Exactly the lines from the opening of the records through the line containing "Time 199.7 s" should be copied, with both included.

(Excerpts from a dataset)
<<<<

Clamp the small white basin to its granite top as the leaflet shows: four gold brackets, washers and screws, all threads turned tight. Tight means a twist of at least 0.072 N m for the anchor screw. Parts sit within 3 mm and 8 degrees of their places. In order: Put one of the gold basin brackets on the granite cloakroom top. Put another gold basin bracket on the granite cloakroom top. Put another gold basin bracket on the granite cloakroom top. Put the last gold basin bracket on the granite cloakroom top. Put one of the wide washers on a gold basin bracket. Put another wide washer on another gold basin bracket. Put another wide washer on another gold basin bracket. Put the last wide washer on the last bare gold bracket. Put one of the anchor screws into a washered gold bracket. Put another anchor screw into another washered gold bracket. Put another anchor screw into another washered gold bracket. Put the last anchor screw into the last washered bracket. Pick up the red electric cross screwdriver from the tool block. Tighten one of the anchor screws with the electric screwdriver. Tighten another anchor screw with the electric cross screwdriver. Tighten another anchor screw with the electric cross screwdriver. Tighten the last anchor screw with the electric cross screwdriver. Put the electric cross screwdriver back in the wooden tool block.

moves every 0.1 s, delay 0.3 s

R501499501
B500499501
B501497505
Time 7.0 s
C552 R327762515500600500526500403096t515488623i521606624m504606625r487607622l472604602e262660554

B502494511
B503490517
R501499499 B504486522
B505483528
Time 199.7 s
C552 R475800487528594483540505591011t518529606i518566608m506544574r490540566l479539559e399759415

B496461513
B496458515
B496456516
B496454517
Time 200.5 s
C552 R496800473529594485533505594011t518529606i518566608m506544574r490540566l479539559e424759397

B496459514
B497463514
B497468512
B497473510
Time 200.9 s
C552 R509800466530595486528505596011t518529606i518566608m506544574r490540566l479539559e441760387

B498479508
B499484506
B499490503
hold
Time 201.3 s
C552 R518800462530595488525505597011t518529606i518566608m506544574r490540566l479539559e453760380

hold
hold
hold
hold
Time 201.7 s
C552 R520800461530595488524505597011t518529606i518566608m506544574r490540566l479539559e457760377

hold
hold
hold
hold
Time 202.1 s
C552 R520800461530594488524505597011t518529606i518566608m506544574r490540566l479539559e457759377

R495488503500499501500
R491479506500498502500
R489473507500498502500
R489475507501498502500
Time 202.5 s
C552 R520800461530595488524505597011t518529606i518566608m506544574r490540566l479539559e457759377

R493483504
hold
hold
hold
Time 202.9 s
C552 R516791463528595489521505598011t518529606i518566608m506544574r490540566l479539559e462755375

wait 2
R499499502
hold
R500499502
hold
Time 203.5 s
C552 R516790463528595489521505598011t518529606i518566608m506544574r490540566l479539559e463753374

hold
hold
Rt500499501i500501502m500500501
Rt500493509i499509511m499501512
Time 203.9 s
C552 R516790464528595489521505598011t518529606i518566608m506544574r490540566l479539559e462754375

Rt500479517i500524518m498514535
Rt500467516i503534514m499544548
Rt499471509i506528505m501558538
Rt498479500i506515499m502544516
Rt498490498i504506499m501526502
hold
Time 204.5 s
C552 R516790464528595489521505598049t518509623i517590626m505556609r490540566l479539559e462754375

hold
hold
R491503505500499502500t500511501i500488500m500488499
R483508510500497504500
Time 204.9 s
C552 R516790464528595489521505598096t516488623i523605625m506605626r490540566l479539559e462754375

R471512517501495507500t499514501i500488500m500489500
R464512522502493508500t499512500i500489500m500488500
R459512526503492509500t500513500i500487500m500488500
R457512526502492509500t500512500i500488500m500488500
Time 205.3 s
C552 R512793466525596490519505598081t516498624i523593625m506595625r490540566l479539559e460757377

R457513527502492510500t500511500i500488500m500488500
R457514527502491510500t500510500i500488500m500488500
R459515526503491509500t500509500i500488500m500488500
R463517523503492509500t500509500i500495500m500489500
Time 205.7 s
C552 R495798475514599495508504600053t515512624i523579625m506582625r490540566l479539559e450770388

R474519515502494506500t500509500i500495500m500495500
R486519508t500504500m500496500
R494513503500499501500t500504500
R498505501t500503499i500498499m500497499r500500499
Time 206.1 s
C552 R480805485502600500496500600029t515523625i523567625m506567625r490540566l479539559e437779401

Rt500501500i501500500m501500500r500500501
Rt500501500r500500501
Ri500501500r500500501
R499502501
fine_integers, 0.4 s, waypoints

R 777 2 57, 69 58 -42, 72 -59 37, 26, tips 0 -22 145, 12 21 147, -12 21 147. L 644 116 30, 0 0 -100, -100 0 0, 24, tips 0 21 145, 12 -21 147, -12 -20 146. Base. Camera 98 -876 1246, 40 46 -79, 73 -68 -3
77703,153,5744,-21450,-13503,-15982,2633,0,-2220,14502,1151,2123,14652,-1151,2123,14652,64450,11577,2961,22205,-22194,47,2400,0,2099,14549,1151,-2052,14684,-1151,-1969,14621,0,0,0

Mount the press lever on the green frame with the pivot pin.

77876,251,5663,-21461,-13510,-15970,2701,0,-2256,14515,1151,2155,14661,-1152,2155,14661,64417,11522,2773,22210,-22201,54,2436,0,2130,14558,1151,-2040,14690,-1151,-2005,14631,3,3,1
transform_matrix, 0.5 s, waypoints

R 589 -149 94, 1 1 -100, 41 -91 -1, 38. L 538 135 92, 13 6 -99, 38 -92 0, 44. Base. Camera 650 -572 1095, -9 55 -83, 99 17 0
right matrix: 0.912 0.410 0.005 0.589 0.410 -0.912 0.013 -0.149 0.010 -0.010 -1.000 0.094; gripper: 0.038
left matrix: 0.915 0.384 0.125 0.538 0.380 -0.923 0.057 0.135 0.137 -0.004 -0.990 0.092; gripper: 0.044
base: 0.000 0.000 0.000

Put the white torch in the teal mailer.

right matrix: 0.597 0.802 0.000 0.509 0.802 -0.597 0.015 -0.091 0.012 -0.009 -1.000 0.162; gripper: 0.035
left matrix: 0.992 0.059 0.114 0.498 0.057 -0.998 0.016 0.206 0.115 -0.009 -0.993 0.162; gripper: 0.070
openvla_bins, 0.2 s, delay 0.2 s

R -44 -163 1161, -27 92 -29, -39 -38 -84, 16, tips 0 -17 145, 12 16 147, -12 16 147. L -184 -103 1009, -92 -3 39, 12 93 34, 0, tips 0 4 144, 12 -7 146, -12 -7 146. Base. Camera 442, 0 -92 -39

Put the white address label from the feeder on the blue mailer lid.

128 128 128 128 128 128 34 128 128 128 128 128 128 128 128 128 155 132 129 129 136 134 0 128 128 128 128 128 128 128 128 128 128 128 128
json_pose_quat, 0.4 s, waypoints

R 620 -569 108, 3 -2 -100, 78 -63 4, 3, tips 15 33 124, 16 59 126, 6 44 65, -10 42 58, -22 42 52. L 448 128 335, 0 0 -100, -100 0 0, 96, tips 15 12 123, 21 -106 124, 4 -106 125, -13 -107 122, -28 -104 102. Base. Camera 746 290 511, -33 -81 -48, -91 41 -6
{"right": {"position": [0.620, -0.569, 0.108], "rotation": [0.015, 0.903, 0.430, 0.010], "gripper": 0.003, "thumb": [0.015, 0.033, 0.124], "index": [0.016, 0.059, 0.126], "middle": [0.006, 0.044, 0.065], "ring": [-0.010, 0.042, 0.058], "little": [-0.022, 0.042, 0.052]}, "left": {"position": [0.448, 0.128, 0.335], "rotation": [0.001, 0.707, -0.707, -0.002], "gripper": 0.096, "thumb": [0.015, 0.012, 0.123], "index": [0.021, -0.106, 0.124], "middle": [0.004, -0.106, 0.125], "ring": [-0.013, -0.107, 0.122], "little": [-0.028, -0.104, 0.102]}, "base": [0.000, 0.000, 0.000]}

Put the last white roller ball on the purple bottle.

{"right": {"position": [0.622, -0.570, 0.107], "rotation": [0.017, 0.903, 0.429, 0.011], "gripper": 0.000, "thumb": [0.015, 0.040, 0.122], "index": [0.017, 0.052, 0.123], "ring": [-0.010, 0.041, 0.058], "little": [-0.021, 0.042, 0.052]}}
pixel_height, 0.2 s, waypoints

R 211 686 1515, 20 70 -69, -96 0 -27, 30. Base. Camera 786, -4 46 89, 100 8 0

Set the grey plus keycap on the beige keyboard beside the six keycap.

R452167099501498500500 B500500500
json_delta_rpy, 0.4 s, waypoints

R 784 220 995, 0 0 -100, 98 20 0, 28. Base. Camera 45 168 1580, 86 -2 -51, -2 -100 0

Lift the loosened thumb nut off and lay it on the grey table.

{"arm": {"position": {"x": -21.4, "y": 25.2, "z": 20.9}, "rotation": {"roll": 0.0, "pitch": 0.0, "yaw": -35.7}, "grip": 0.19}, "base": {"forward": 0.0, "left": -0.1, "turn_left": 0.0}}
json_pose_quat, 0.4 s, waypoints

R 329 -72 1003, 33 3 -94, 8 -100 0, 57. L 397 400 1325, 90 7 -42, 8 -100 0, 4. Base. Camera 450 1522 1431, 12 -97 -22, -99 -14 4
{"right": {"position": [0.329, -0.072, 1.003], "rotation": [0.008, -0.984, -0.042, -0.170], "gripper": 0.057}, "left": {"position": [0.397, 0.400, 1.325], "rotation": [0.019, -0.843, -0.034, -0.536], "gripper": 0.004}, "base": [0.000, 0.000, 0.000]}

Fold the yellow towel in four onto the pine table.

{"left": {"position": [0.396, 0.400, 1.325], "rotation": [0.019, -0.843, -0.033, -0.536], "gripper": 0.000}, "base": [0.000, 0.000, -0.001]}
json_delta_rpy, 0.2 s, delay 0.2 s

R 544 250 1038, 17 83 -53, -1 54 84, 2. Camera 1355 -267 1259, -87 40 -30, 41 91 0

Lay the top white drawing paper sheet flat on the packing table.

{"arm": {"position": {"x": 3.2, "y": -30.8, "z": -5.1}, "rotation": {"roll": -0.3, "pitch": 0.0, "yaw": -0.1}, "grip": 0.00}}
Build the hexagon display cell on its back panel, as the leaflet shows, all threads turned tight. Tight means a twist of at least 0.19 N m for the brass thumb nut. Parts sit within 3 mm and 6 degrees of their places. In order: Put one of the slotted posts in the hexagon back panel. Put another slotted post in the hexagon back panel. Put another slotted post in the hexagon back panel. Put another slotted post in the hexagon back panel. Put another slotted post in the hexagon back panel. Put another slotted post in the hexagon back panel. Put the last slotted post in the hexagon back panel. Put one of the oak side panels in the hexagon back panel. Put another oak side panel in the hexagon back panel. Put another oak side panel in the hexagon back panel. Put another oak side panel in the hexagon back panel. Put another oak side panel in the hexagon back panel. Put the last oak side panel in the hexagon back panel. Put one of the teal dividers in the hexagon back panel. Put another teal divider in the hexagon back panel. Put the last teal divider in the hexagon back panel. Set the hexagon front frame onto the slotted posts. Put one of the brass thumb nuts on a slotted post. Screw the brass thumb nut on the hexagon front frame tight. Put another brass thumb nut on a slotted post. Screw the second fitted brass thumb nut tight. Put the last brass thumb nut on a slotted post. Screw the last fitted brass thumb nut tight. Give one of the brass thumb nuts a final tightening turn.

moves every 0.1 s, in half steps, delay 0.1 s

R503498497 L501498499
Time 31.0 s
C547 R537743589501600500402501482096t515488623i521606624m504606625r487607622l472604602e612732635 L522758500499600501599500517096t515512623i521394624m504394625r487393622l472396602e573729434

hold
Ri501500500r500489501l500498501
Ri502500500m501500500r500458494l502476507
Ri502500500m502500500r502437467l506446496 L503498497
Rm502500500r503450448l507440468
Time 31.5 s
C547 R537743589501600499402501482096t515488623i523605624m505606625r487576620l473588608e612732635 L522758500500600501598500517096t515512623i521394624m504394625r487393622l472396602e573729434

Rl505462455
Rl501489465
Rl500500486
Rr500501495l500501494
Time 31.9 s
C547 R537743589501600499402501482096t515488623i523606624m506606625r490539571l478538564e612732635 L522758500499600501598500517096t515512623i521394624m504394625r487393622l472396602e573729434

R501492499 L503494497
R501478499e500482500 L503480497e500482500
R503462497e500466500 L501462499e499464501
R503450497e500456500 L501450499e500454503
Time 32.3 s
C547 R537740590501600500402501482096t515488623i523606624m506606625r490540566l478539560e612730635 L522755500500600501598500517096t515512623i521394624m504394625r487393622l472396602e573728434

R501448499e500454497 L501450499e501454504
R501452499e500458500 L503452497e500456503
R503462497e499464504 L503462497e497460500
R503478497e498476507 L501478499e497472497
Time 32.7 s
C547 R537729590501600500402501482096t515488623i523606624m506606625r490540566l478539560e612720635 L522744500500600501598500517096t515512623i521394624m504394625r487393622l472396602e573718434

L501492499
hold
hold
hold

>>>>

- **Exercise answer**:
Clamp the small white basin to its granite top as the leaflet shows: four gold brackets, washers and screws, all threads turned tight. Tight means a twist of at least 0.072 N m for the anchor screw. Parts sit within 3 mm and 8 degrees of their places. In order: Put one of the gold basin brackets on the granite cloakroom top. Put another gold basin bracket on the granite cloakroom top. Put another gold basin bracket on the granite cloakroom top. Put the last gold basin bracket on the granite cloakroom top. Put one of the wide washers on a gold basin bracket. Put another wide washer on another gold basin bracket. Put another wide washer on another gold basin bracket. Put the last wide washer on the last bare gold bracket. Put one of the anchor screws into a washered gold bracket. Put another anchor screw into another washered gold bracket. Put another anchor screw into another washered gold bracket. Put the last anchor screw into the last washered bracket. Pick up the red electric cross screwdriver from the tool block. Tighten one of the anchor screws with the electric screwdriver. Tighten another anchor screw with the electric cross screwdriver. Tighten another anchor screw with the electric cross screwdriver. Tighten the last anchor screw with the electric cross screwdriver. Put the electric cross screwdriver back in the wooden tool block.

moves every 0.1 s, delay 0.3 s

R501499501
B500499501
B501497505
Time 7.0 s
C552 R327762515500600500526500403096t515488623i521606624m504606625r487607622l472604602e262660554

B502494511
B503490517
R501499499 B504486522
B505483528
Time 199.7 s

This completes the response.